Most efficient way to do an array lookup

30 Jun 2017, 13:53

For...
  • A search string I'd like to find in a text file
  • The string will be an exact match of one full line in the text file, and one line only
  • i.e., there are no duplicates in the file
  • And if there were, only the first result is needed
  • The files have potential to be thousands of lines long and maybe 150 chars per line, so not very large in the general scheme of things
  • Function needs to return what line number of the file the search string can be found on
Currently there is working code to do this by using Loop, Read, then doing a compare If (A_LoopReadLine=SearchStr). When a match is found, the loop A_Index value is saved, the loop breaks and the function returns the saved index (indicating the line # found).
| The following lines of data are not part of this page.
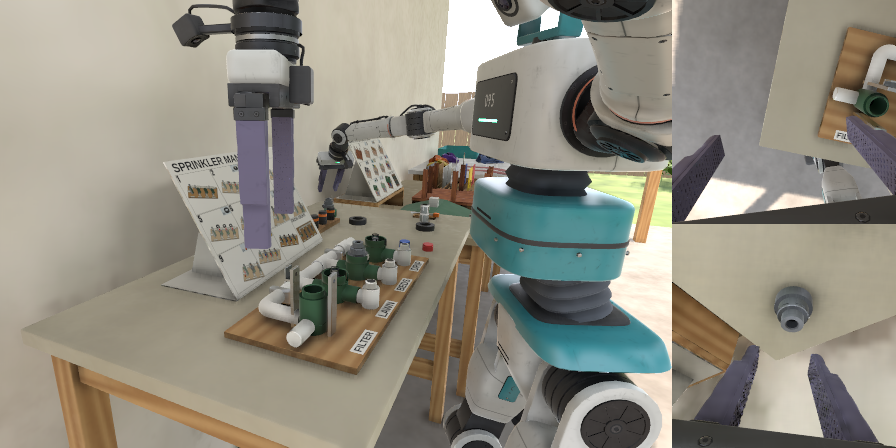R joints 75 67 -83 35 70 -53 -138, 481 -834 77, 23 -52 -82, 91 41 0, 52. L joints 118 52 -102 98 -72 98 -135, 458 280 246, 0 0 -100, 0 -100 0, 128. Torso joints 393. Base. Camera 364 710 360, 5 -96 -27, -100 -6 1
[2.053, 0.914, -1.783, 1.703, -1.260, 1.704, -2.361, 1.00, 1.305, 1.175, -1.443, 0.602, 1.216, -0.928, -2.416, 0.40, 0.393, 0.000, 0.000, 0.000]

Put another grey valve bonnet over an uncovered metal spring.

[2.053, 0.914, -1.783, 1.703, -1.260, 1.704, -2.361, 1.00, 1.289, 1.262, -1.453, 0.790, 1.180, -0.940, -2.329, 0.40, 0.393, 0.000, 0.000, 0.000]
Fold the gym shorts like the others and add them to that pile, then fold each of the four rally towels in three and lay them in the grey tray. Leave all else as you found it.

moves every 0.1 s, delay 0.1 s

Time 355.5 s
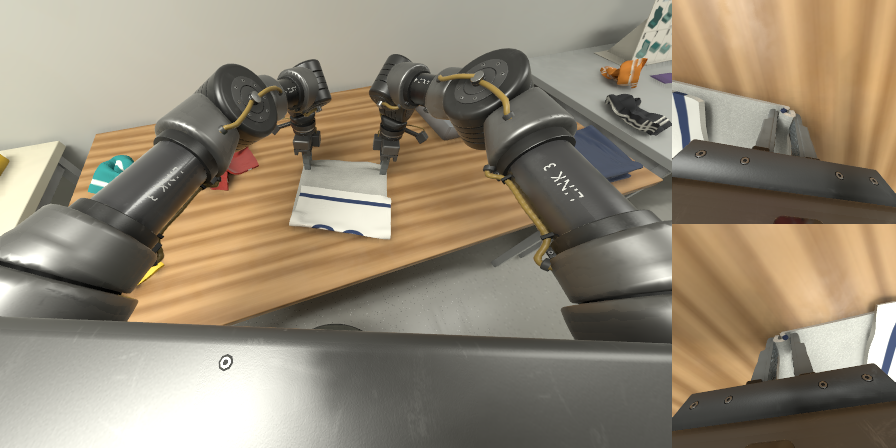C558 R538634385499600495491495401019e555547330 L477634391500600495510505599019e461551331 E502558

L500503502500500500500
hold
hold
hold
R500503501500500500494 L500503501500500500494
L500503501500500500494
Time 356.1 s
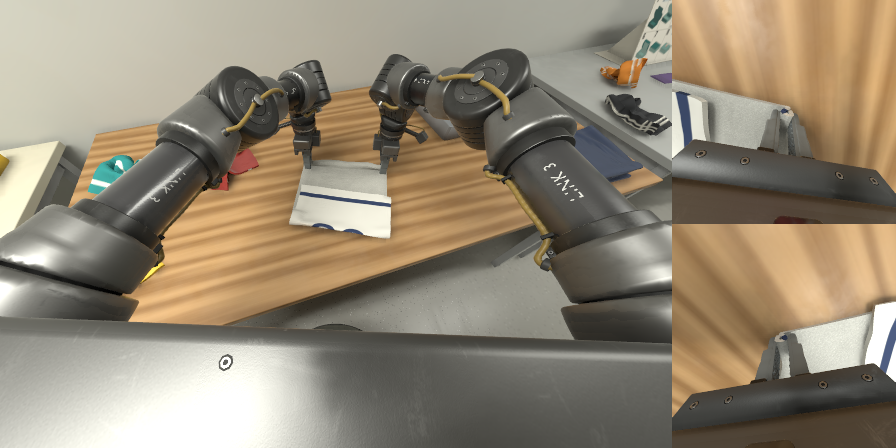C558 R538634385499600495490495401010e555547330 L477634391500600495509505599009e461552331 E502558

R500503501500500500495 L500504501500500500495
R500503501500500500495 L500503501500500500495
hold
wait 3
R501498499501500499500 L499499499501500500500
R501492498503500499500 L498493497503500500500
This works but it's a really a terrible way to do an array lookup. Even worse, the current code runs multiple times (reading the file from disk) instead of loading it once and doing a lookup in memory after-the-fact.

Questions
  1. Is there an easy way to map a text file into an array of lines without using a loop to read them in? Loop implementation would be easy, just wondering if there's a different way
  2. Once the text lines are in an array, is there built-in command or RegExMatch method that could be used without having to loop and manually compare every line the array?
  3. Or another idea: Would it be possible just to read the file contents into a single variable and be able to figure out which line of the file a string is on by finding a match and then counting how many line endings are prior to that? (Or something of that nature?)
  4. Maybe an associative array might work for one-time lookup if the indices were stored and the search string was used as the key?
Just looking for some more efficient ways to code this type of thing.
User avatar
FanaticGuru
Posts: 1906
Joined: 30 Sep 2013, 22:25

Re: Most efficient way to do an array lookup

30 Jun 2017, 14:13

Code: Select all

FileRead, FileText, % A_Desktop "\Test\List.txt"
Data := {}
Loop, Parse, FileText, `n, `r
	Data[A_LoopField] := A_Index
SearchLine := "kasdklfjasjkf asjdf  sjdf ksd sjf14525j kj534k67 8**( klsjdklfjsd f 14 15kjsk kl 1j4k1k 1kj 1 "

MsgBox % Data[SearchLine]
The basic premise is to get all the file, put each line in an array with the line text as the "key" and the line number as the "value".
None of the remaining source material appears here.